And here was its opening page, on Adam Reid’s
wall. The picture of the forest, and that magical pond in its
center. With the castle spires visible if you squinted at the
silvery clouds. And the pictures in the swirls of tree bark.

Only in the book, there had been no woman
bathing in that pond.

“I think she looks like you,” Adam whispered.
He sounded almost reverent.

“No. Not me.” Brigit wanted to close her
eyes, because the woman in the painting was staring straight into
her soul. Oh, she looked like Brigit all right. But she wasn’t.
Brigit knew her, knew exactly who she was. She was the image of the
wild thing Brigit kept locked inside.

And all of a sudden it occurred to her that
this
was the painting she was supposed to copy.

She actually staggered backward.
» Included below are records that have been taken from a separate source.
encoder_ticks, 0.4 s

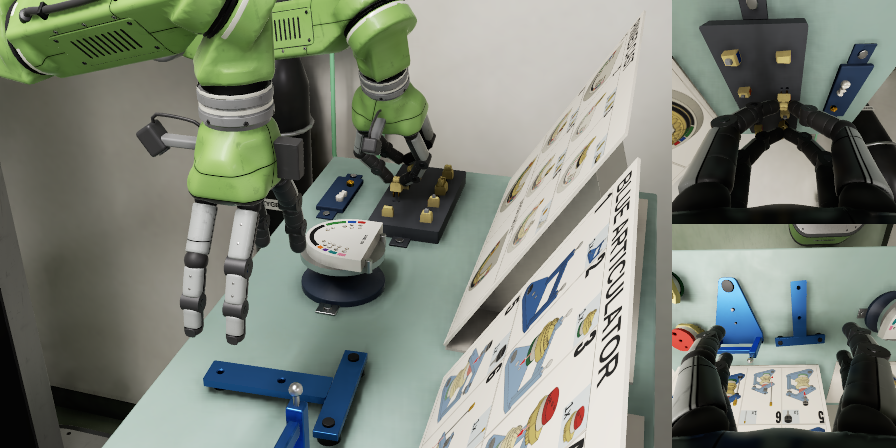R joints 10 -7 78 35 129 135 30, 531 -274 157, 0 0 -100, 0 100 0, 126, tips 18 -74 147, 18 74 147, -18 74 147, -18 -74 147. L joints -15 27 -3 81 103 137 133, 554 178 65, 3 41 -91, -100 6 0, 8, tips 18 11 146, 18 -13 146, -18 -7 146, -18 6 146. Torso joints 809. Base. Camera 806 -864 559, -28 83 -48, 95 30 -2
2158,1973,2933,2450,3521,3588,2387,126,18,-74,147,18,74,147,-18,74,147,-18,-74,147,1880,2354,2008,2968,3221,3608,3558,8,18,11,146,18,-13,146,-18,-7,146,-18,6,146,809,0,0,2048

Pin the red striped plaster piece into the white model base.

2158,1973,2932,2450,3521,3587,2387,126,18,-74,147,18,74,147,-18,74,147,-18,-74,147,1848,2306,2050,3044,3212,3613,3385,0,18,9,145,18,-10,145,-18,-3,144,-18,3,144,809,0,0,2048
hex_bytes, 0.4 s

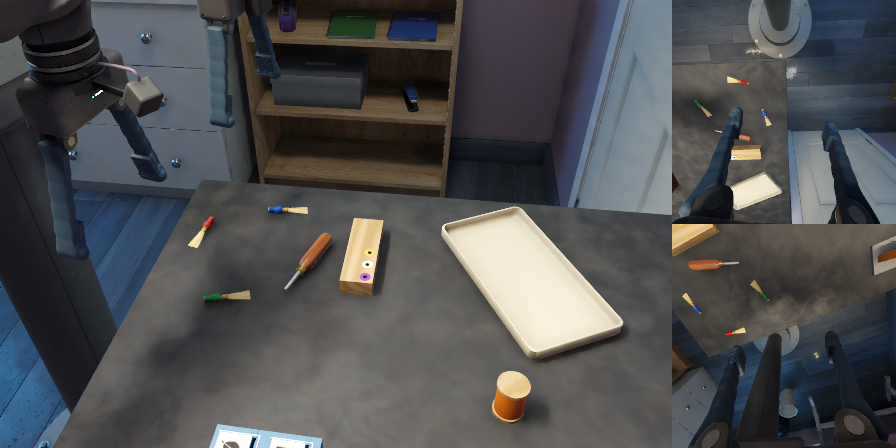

She felt the
blood drain from her face, felt her eyes widen and her lips part on
a silent exhalation.

“Brigit?” He caught her shoulders, steadying
her, and only then did she realize how very close she’d been to
collapsing in sheer shock. Gently, he scooped her up, cradling her
to his chest for all too short a time. And she couldn’t stop her
arms from linking around his neck. She couldn’t prevent herself
from burying her face in the crook between his shoulder and his
neck. Because he’d held her this way so many times before, in her
dreams.

She felt him shiver, heard him draw a harsh
breath. And only a moment later, he lowered her onto a sofa. He
hurried away and returned in seconds with a glass of water, which
he pressed into her hands. His hands covered hers, and warmth
suffused her, right to the core. He didn’t remove them right away,
and she saw him blinking down at his hands on hers, as if trying to
solve a puzzle.

He finally sighed, and took his hands from
hers, and Brigit sipped the water. Adam studied her.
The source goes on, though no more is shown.